Some Cabinet officials, however, argued against a prolonged MECQ because of its impact on the economy.
The Philippines is already in recession for the first time in 29 years as lockdown measures have forced many businesses to close shop.
The economy plunged by a record 16.5 percent in the second quarter, deeper than the 0.7 percent decline in the first three months.
Officials, however, are optimistic that the proposed stimulus package will enable the worst hit sectors to recover.
Submit test results
Meanwhile, the DOH warned testing laboratories that they could lose their licenses if they failed to submit daily and on time the linelists of the tests they have conducted.
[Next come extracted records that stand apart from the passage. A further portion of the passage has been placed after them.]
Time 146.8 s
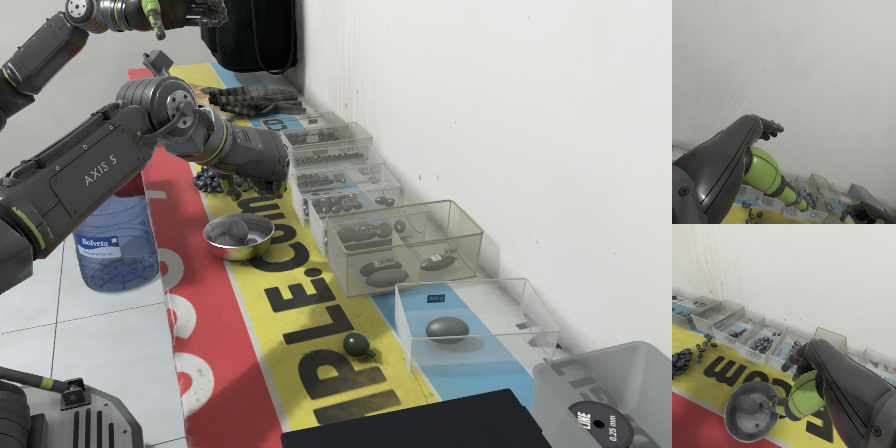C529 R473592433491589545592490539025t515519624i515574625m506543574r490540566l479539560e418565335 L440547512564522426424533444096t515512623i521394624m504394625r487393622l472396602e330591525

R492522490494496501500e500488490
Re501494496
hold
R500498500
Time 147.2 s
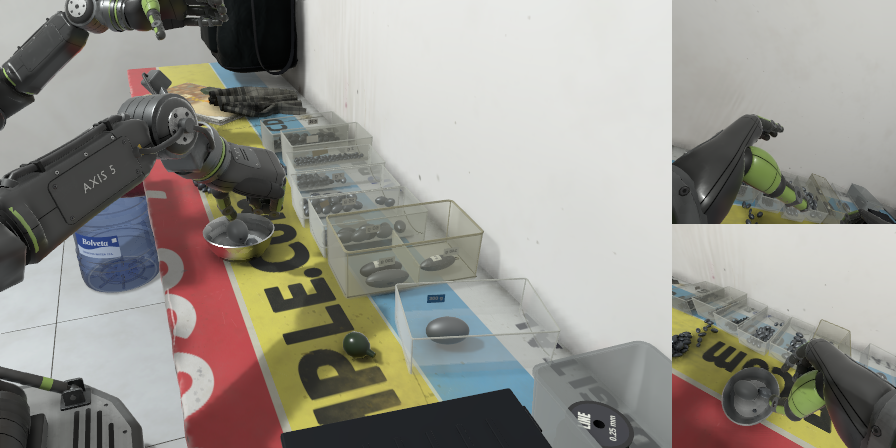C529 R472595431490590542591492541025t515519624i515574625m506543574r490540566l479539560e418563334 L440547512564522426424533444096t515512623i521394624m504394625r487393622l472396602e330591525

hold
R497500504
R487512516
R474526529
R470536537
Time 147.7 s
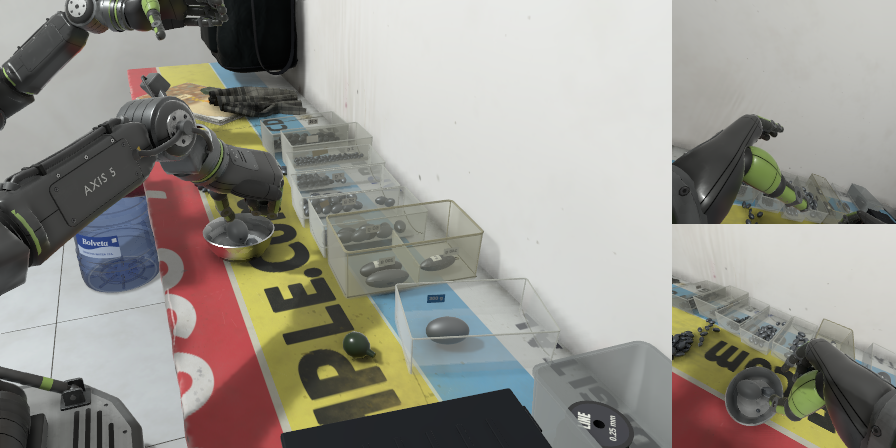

“We are still challenged with the daily reports that we are getting. Until now, only 70-plus laboratories are complying with submission. Their reports are important because it is where we get the (data on) positive individuals,” Vergeire said.
There are 77 licensed laboratories for real-time-polymerase chain reaction tests and 24 laboratories for GeneXpert tests.
But the latest DOH report showed that the new cases were only from tests conducted by 74 laboratories.
Vergeire said they would issue a memorandum to remind laboratories that daily and timely submission of information is part of their licensing requirements.
Aside from this, she said the testing facilities are also required to report to the DOH, as provided under the law on notifiable diseases.
“It is the obligation of reporting units, especially since this is an emergency. COVID-19 is a notifiable disease,” Vergeire said. “If they fail to submit (reports), there will be sanctions as indicated in different laws.”
In a related development, the DOH official said it earmarked an initial P2.4 billion for the procurement of vaccines against COVID-19 in its proposed budget for 2021.
Vergeire said the amount would likely increase as the prices of the vaccines are not yet known.
Science Secretary Fortunato de la Peña previously said that the government had allocated P1.5 billion for the country’s participation in the Gavi COVID-19 Vaccines Global Access or COVAX facility, a global initiative “designed to guarantee rapid, fair and equitable access to COVID-19 vaccines worldwide.”